我在爬取凤凰网却出现
UnicodeEncodeError: 'gbk' codec can't encode character 'xa0' in position 151120: illegal multibyte sequence
这是我的代码
__author__ = 'my'
import urllib.request
url = 'http://www.ifeng.com/'
req = urllib.request.urlopen(url)
req = req.read()
req = req.decode('utf-8')
print(req)
为什么utf8却报错GBK?
天蓬老师2017-04-18 09:28:01
This is a problem with cmd.exe, other software can decode it correctly.
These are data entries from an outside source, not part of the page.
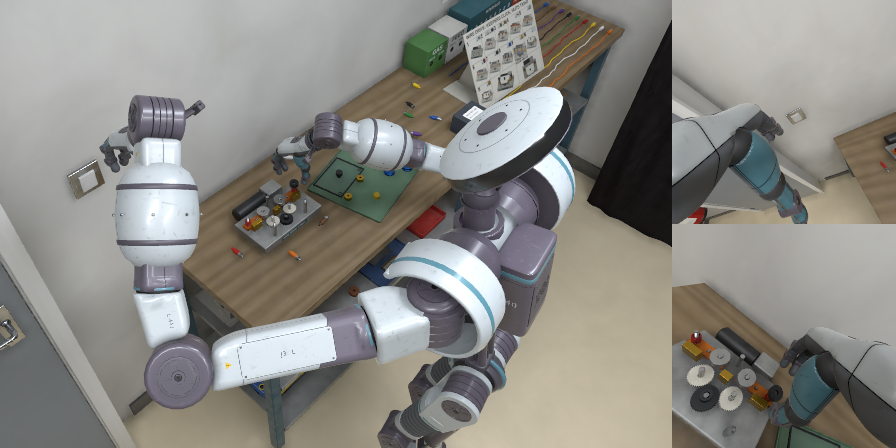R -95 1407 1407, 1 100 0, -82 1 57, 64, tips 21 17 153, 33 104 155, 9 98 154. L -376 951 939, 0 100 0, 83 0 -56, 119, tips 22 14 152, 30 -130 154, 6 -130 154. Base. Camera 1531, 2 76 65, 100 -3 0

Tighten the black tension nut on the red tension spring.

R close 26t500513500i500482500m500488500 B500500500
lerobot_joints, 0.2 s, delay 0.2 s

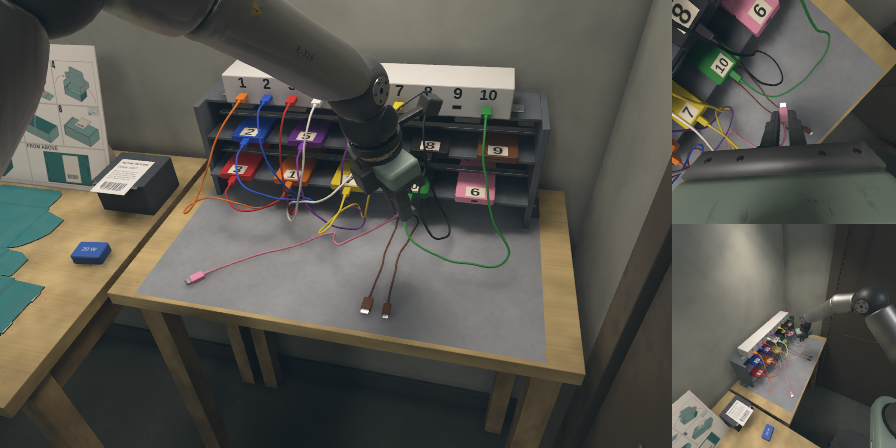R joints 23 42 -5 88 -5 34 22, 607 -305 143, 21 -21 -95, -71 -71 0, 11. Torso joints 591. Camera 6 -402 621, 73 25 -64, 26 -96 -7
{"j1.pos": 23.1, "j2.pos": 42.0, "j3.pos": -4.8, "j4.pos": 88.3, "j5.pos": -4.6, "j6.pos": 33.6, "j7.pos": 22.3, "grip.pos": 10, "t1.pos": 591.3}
For example, notepad, browser. . . .
import urllib.request
import os
url = 'http://www.ifeng.com/'
rsp = urllib.request.urlopen(url)
body = rsp.read()
html = r'C:\ifeng.html' # 文件路径, 可以改成你自己想要的
with open(html, 'wb') as w:
w.write(body) # 直接以 二进制 写入文件,不必解码.
os.popen('notepad.exe ' + html) # 用 记事本 打开,就可以看到内容了.
Added:
In fact, you can also modify the encoding of cmd.exe to utf-8 (cp65001)
Steps:
1. Run CMD.exe
2, chcp 65001
3. Modify the font of the window properties
On the CMD window title bar Right-click, select "Properties"->"Font", and change the font to the True Type font "Lucida Console"
As shown in the picture:
4. Run python
x.py:
import urllib.request
url = 'http://www.ifeng.com/'
rsp = urllib.request.urlopen(url)
body = rsp.read()
html = body.decode('utf-8')
print(html[:500]) # 前500个字符
#print(html) # 也可打印全部,看看有没有错
PHP中文网2017-04-18 09:28:01
I just put the code of the question into pycharm, and this problem did not occur. Then I used the Windows command prompt to type line by line, and this problem occurred. The windows command prompt uses gbk encoding, and the web page itself uses utf-8 for encoding. If you want to run it from the command line, you need to write:
`__author__ = 'my'
import urllib.request
url = 'http://www.ifeng.com/'
req = urllib.request.urlopen(url)
req = req.read()
req = req.decode('gbk', 'ignore')
print(req)`
Herereq = req.decode('gbk', 'ignore')
Let me explain: To display in the windows command prompt, it needs to be decoded to gbk, but utf-8 itself has some characters that will fail to decode using gbk, so the second parameter ignore is needed , this parameter means discarding characters that cannot be decoded.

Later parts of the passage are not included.